The potential effects of reduced uptake of 5-HT are not however restricted to the neurones of the enteric nervous system. Excessive or prolonged stimulation of extrinsic afferents may also result in the development of neuronal sensitisation, at peripheral, spinal, or higher CNS levels, such that perception of sensations from the bowel is heightened, resulting in symptoms of urgency, bloating, and pain. Such neuronal hypersensitivity is thought to be a key factor in the generation of sensory IBS symptoms,59,60
and can be mimicked in animals by repetitive physical stimulation of the bowel, or by periods of infection,61,62
In a similar way, repeated stimulation of either extrinsic afferent nerves by excessive 5-HT in patients with impaired reuptake may also provide another method by which sensory perception of events in the gastrointestinal tract may be inappropriately enhanced.
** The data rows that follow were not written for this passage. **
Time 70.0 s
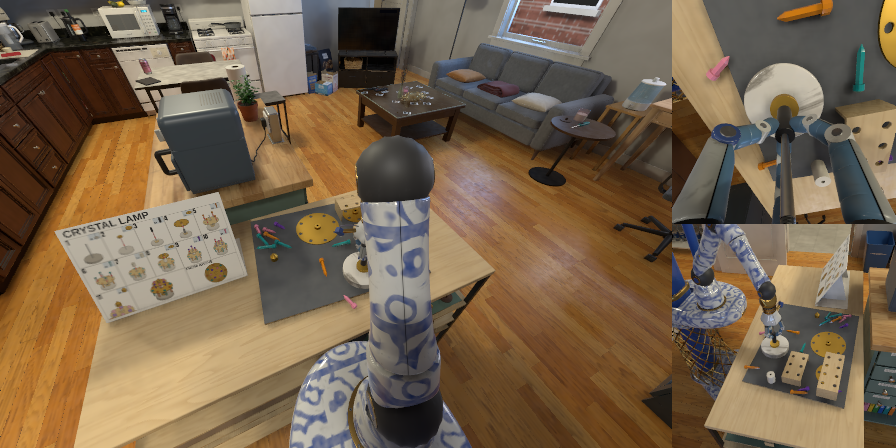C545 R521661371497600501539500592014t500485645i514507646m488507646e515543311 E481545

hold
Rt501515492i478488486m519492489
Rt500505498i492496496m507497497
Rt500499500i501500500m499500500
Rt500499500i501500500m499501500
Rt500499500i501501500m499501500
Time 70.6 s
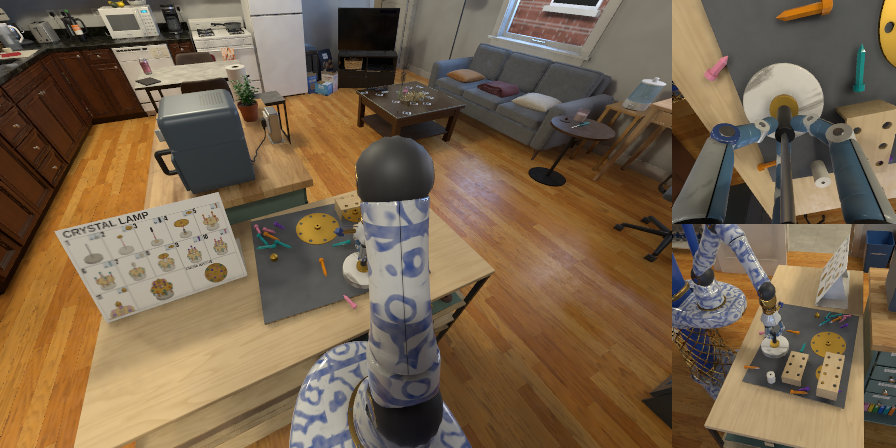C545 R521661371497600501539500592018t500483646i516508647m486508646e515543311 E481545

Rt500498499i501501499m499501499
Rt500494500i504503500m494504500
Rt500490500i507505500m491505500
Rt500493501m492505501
This study shows that the SERT polymorphism, or a polymorphism in linkage disequilibrium with the SERT polymorphism, may play a role in the development of IBS. We do not believe that the reduction in SERT is the sole cause of dIBS in our population but we do believe it might be a contributing factor. Perhaps a combination of this polymorphism with many other factors, such as raised EC cell number, could explain the variety of symptom patterns observed across the disease population. The recent finding of reduced SERT expression in IBS patient biopsies,18
coupled with our own findings, does encourage speculation that there is a role for altered transporter function in the disease. While research continues into the variety of possible factors which initiate, maintain, and exacerbate the symptoms suffered in IBS, the data reported in the present study clearly provide further support for the key role of the serotonin system in IBS pathophysiology and will hopefully stimulate further effort towards identifying and understanding further potential genetic and other factors that might contribute to the disease.